2
votes

I am planning to use Azure Data factory for creating backup of Azure Tables storage. The entities in my Azure Table could change their schema. Is there a way Azure Pipeline could handle this without a manual intervention everytime schema changes ?

Eg : Let first entry be

  <entry>
    <content type="application/xml">
      <m:properties>
        <d:PartitionKey>P1</d:PartitionKey>
        <d:RowKey>R1</d:RowKey>
        <d:Timestamp m:type="Edm.DateTime">2017-05-22T20:37:34.8743000Z</d:Timestamp>
        <d:IsDefault m:type="Edm.Boolean">False</d:IsDefault>
      </m:properties>
    </content>
  </entry>

While another entry could be :

  <entry>
    <content type="application/xml">
      <m:properties>
        <d:PartitionKey>P2</d:PartitionKey>
        <d:RowKey>R2</d:RowKey>
        <d:Timestamp m:type="Edm.DateTime">2017-05-22T20:37:34.8743000Z</d:Timestamp>
        <d:IsDefault m:type="Edm.Boolean">False</d:IsDefault>
        **<d:IsTest m:type="Edm.Boolean">False</d:IsTest>**
      </m:properties>
    </content>
  </entry>

I don't want to change my Dataset everytime a entity change.

According to doc : https://docs.microsoft.com/en-us/azure/data-factory/data-factory-faq

If the structure and jsonPathDefinition are not defined in the Data Factory dataset, the Copy Activity detects the schema from the first object and flatten the whole object.

Is their a workaround to this problem.

1

1 Answers

0
votes

The entities in my Azure Table could change their schema. Is there a way Azure Pipeline could handle this without a manual intervention everytime schema changes ?

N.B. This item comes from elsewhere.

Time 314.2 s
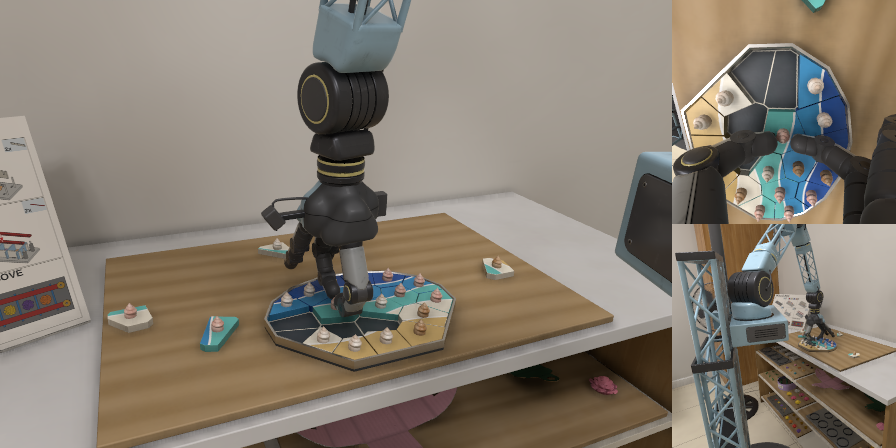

In this article, we could find that for schema-free data stores such as Azure Table, the Data Factory service infers the schema in one of the following ways:

1. If you specify the structure of data by using the structure property in the dataset definition, the Data Factory service honors this structure as the schema. In this case, if a row does not contain a value for a column, a null value is provided for it.

2. If you don't specify the structure of data by using the structure property in the dataset definition, Data Factory infers the schema by using the first row in the data. In this case, if the first row does not contain the full schema, some columns are missed in the result of copy operation.

If you do not want to manually and explicitly specify the structure property in the dataset definition, you could store/update the table schema in another table or blob when schema changes, and then you could create custom activity by using .NET SDK and dynamically&programmatically define structure property based on the stored schema when you create datasets.